Thanks so much, guys. Could you talk a little bit about your decision-making process in terms of keeping assets on the balance sheet, potentially selling the rights to some projects at NTP and then potentially liquidating projects on the balance sheet, just a forecast for the company going forward?
Good morning, Colin. This is Mike. Sure I'll take that question. So as you saw in the quarter, we sold an asset and recognized revenue and margin related to the Trinity College project, 1.4 megawatt project, that project was sold to AEP, a great relationship with AEP and look to continue to further that relationship in the future. As we said in the past and it was included in our deck the company is really targeting building out at least 60 megawatts of projects on balance sheet given that the cash flow profiles of those projects will lead the company to EBITDA positive. So as you look at the build-out that we have in the deck and in the appendix you'll see that, that we’re getting to that 60 megawatt range next year. As we look at -- but we have more than that, that we have under construction right now with 83 megawatts and then we're also bringing the Bridgeport project back into the fold, so close to a 100 megawatts right there. So the company wants to manage the amount of capital being deployed into new project development as well as managing the corporate balance sheet. So, we will recycle cash here and there for strategic reasons to partner with folks like AEP and bring cash back on the balance sheet. But the overall goal as I stated is to get to that 60 megawatt level to lead to sustainable cash flows.
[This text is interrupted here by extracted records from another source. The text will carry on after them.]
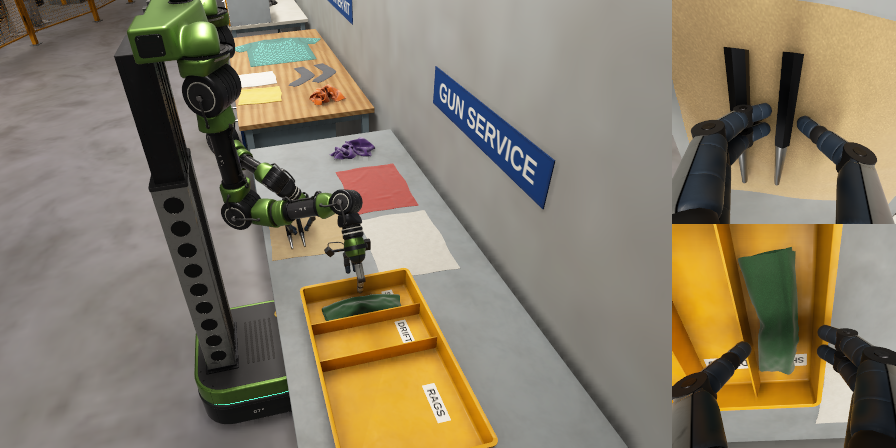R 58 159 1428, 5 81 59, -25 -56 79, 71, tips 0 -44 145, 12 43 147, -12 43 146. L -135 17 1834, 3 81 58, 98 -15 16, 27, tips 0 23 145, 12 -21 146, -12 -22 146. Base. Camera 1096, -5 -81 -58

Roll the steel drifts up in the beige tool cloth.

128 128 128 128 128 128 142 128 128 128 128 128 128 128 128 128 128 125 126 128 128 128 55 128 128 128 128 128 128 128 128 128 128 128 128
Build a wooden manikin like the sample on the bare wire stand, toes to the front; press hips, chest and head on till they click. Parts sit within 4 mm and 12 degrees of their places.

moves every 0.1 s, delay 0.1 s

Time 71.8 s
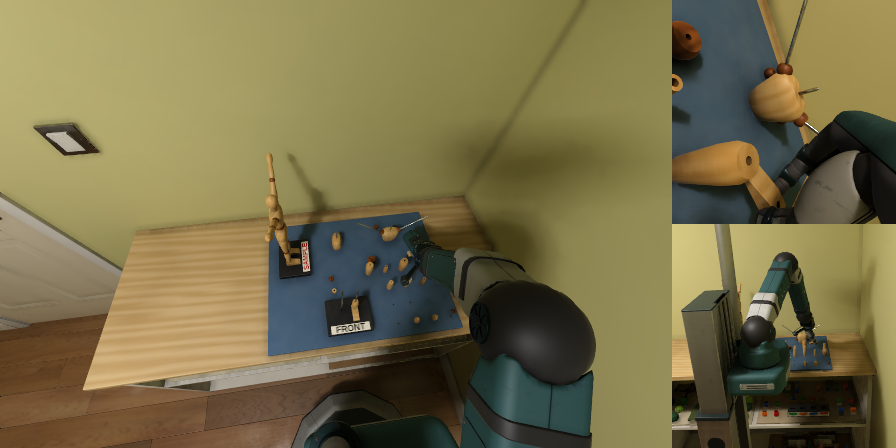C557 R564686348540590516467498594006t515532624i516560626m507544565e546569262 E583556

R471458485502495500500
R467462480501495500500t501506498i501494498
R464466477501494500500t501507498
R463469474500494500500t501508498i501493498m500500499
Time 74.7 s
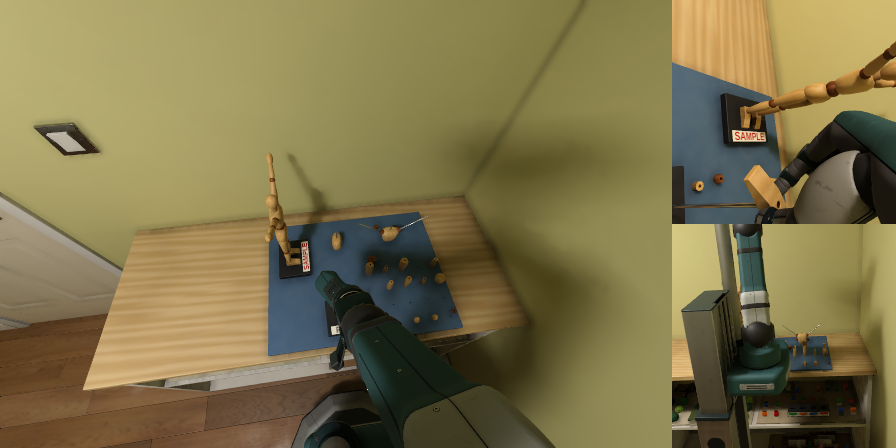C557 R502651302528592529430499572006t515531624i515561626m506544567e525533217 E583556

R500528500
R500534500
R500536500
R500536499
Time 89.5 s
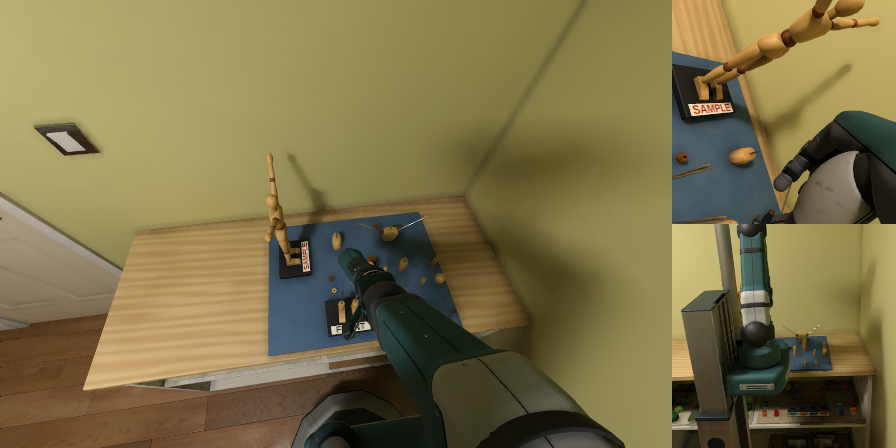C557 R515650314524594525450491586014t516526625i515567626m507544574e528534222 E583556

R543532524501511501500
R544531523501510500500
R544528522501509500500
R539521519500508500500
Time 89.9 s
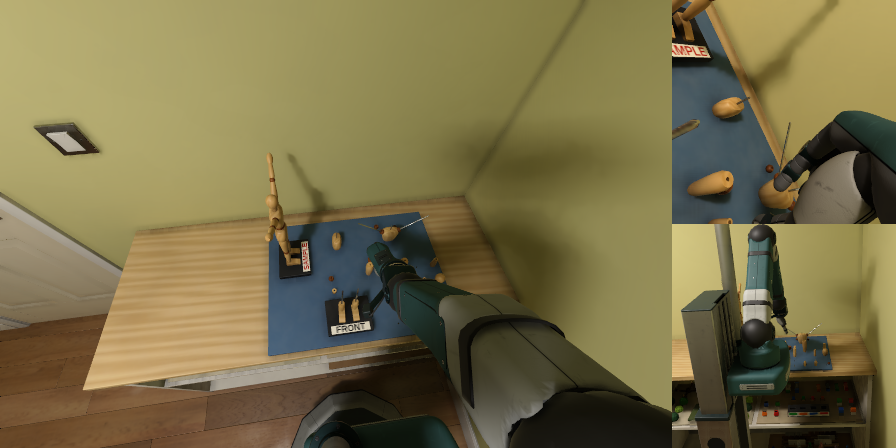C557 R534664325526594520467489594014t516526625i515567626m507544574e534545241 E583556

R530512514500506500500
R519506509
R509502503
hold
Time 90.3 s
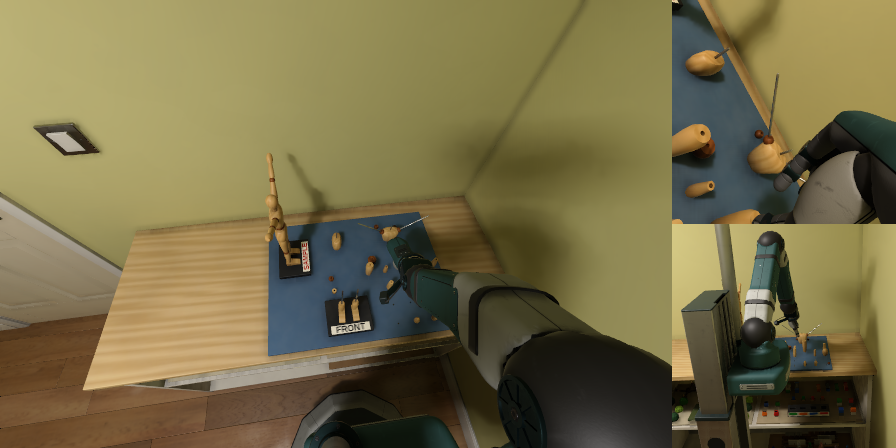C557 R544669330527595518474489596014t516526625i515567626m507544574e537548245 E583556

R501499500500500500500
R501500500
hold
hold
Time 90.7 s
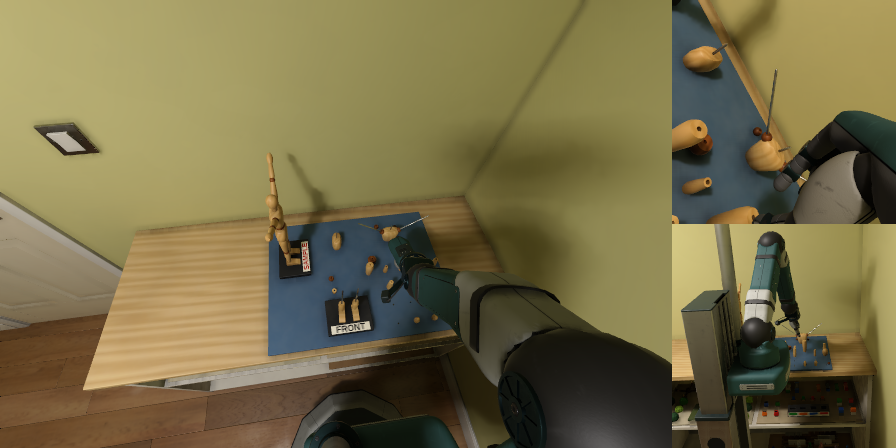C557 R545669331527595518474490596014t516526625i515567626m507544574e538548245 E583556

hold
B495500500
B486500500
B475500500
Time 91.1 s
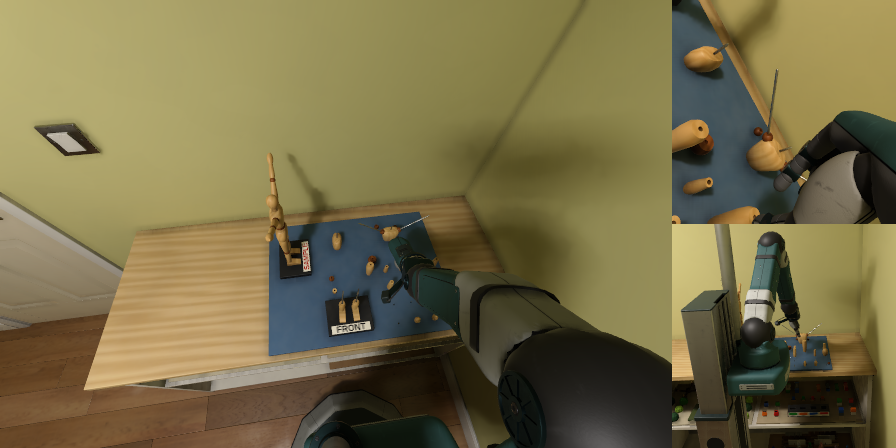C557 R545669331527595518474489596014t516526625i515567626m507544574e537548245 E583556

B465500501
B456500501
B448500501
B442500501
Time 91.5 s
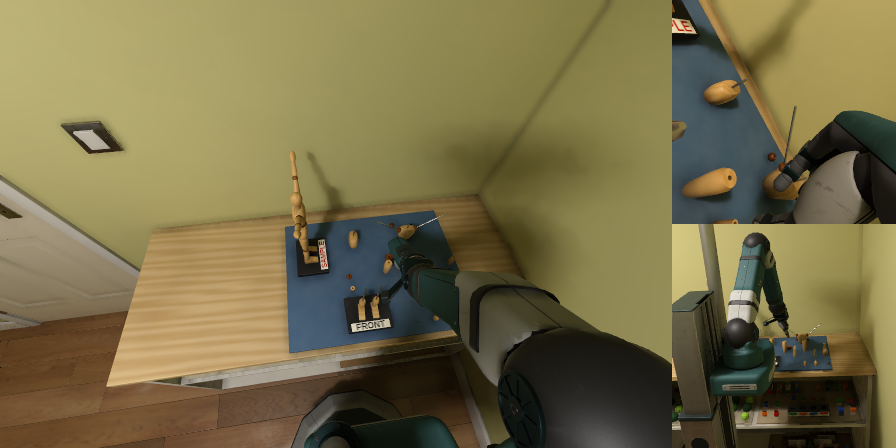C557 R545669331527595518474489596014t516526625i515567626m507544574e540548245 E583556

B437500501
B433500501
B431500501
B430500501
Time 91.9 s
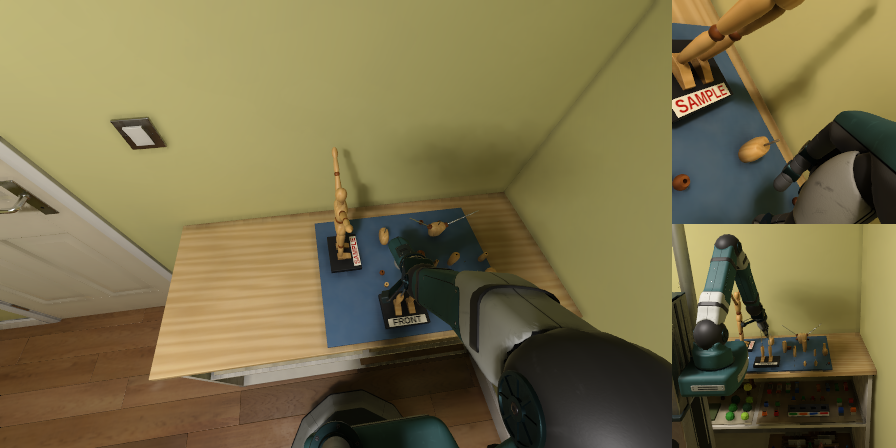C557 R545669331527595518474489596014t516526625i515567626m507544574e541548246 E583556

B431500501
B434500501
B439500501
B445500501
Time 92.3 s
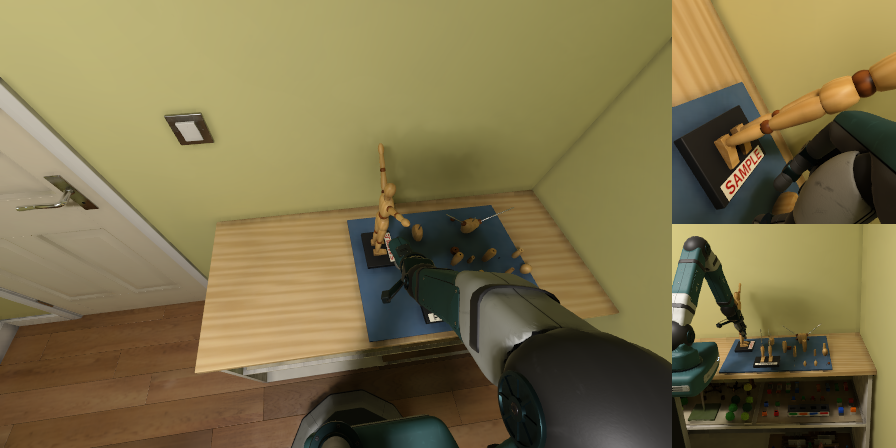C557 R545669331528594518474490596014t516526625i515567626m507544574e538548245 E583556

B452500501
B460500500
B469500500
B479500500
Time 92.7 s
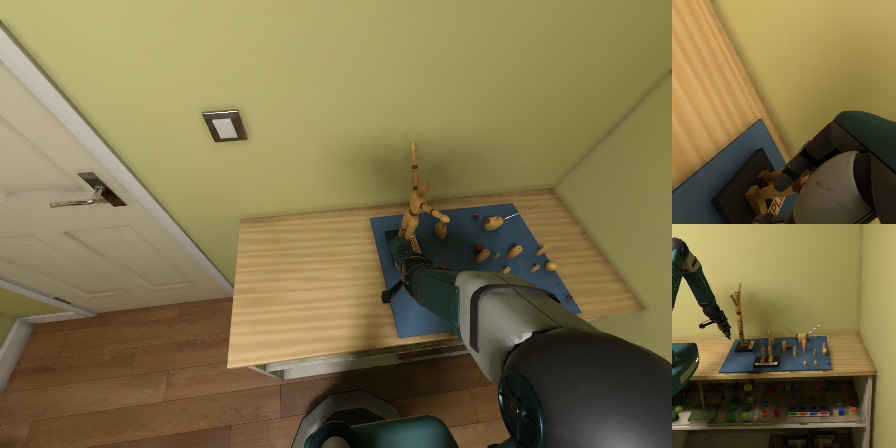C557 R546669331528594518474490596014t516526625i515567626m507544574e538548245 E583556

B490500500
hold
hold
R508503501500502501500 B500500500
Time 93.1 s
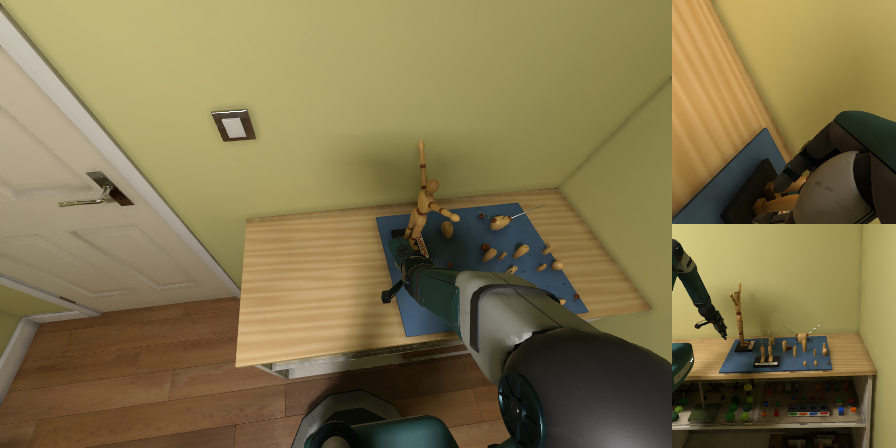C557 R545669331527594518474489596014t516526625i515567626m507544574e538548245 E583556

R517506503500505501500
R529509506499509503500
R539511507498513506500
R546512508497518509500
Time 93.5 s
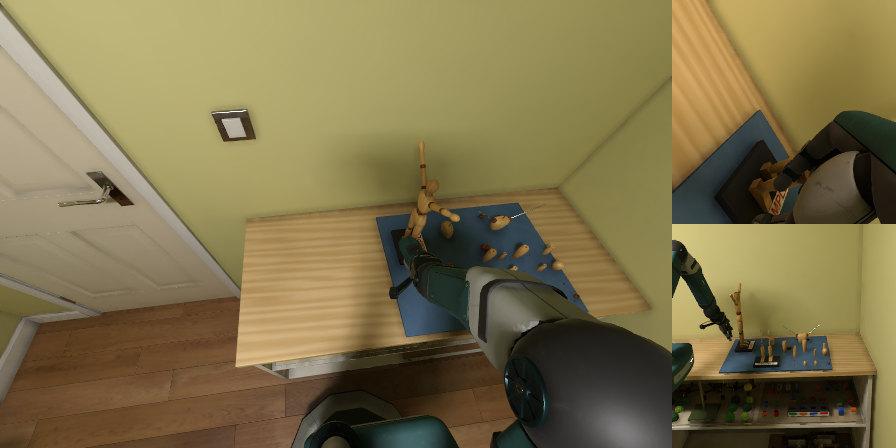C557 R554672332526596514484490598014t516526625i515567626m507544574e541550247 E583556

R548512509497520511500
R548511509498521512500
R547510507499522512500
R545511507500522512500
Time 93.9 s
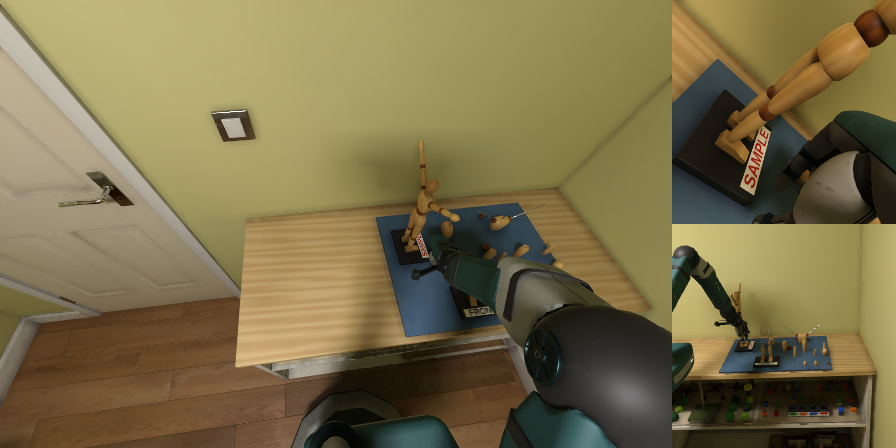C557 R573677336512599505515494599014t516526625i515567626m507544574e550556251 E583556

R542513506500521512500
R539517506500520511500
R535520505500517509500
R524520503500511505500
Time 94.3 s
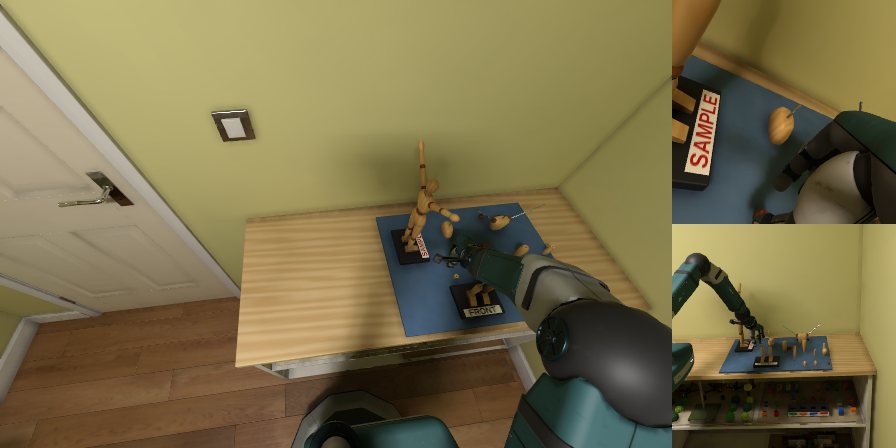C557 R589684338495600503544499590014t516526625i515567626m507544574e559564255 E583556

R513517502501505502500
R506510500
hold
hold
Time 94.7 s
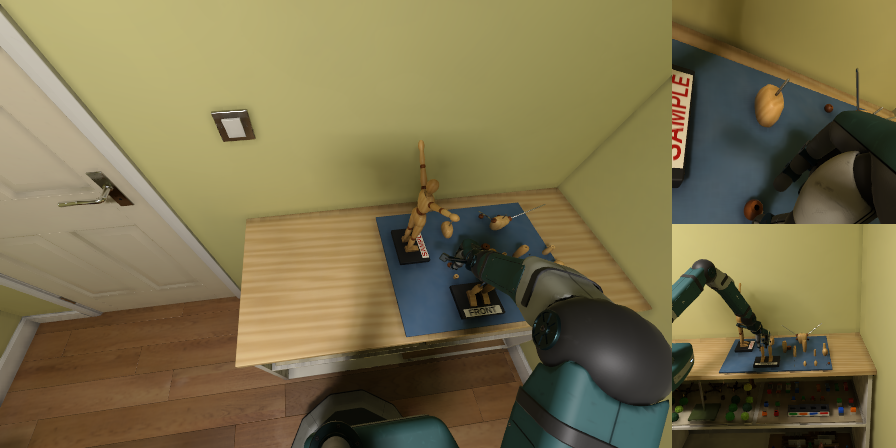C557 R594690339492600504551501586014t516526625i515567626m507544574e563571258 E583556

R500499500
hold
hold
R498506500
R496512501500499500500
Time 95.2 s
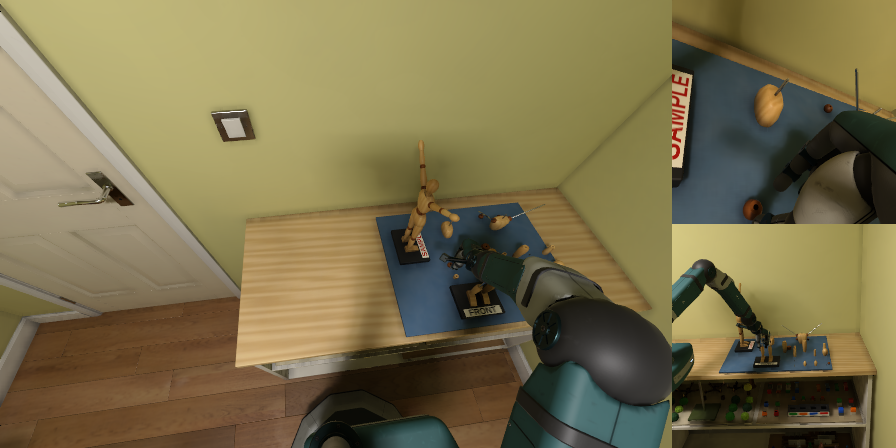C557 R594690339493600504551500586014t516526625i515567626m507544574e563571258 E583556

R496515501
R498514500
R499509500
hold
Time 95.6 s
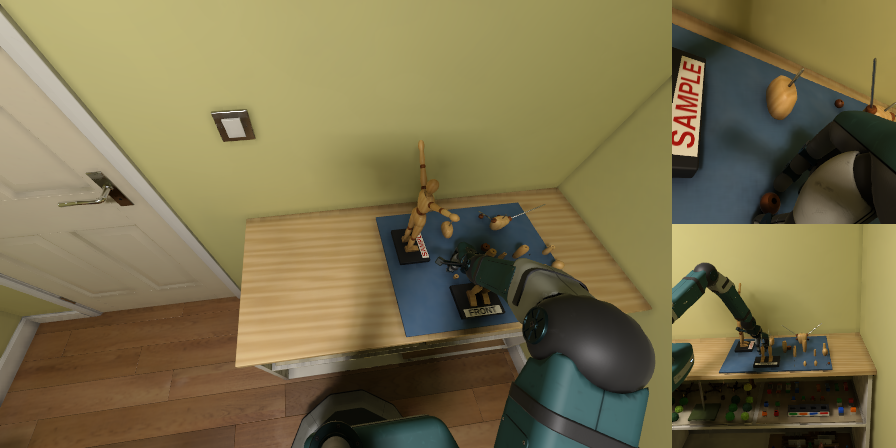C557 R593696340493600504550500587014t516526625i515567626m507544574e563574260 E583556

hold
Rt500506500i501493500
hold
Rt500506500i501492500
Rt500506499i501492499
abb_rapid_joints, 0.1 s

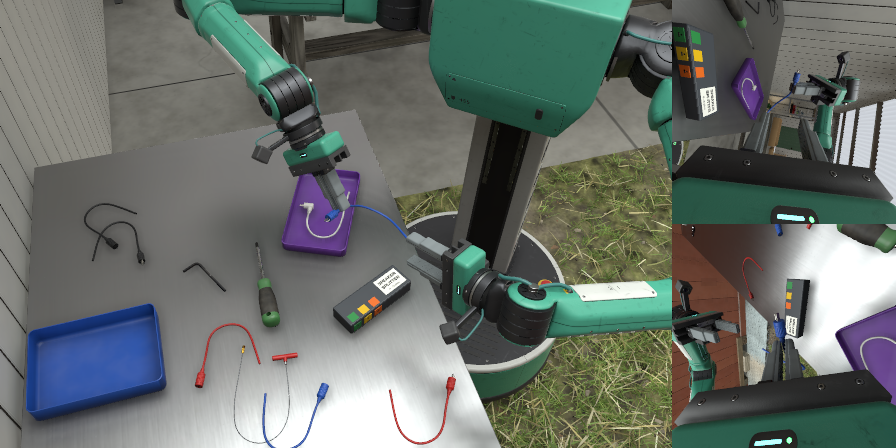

So it’s just about opportunistically maintaining the flexibility of balance sheet and what you guys are up to. That's fantastic.
And then can you kind of give us some -- an update on what's going on in Asia in terms of the product sales. Certainly it seems like there's some robust opportunities there but would love to see what you're expecting as you go into the calendar '19 here in terms of being able to monetize some of those relationships that you've in place for a while?
This is Chip, I will take that question. As I said in my remarks we continue to be connected to that marketplace through the activities and the good work we're doing with certain customers. And it is a marketplace that has got a lot of potential, that's true, given I think the proper approach and being able to consistently deliver and have your plans perform which we have done. Beyond that what I would say is that at this point our all options for us to deal with that are on the table and kind of more of to follow-on that more specific things we are going to do there.
Our next question from Carter Driscoll of B. Riley FBR. Carter, your line is open.
So strategically, I mean, I understand the conversion, the monetization and bringing as many economical province on balance sheet to reach EBITDA breakeven and then obviously net profitability over time. Are you deemphasizing project sales simply because of the lumpy nature of the execution, the timeframe to do so and really the poor economics although that you get the revenue upfront? Or is -- and is it a bit of a settled strategy Chip to do so while you still have the capabilities to provide equipment sales? Is that a fair characterization or am I overemphasizing one aspect of the portfolio versus the other?
So I mean, I'll start and Mike can fill in here as well. I think if you really kind of do a deep dive on our business model, there is a little bit of the answer there. But I mean at the end of the day what we're really looking for is that whether it's a product sale or whether we're putting our Generation portfolio, it is a transaction where the customer that makes real sense, right? And that's what we’re really after. If we needed -- if we put in our portfolio and build them, then sell it, for us what we don’t sell and refinance it, it doesn’t really make a difference. We do that -- frankly the investment world out there at the utility level is also changing where there is a lot of interest in certain utility companies to own these assets as well. So we are kind of looking at what's the best thing to do and I mean some people have an approach one way but if you look at our business model which you can look at the margins are best when we put these things on our balance sheet frankly we are trying as Mike said we're pretty thoughtful about filling this. But I wouldn’t -- we're going after all the different potential people in the market as if there's a real opportunity then there is real value in what we do, whether it's operating saving, sustainability goes or whatever, we're going to do that. The model that we utilize to secure those awards varies based on the circumstances, and we deal with how do we actually execute that again in a thoughtful kind of the way. So we're dealing with a lot of different inputs here and making -- we think is an optimal decision. But no, we are aggressively in the marketplace. Our pipeline is as big as it’s ever been, as I mentioned in my remarks. It's all about repeat customers and being able to deliver on what you say. So that's what we are really going after.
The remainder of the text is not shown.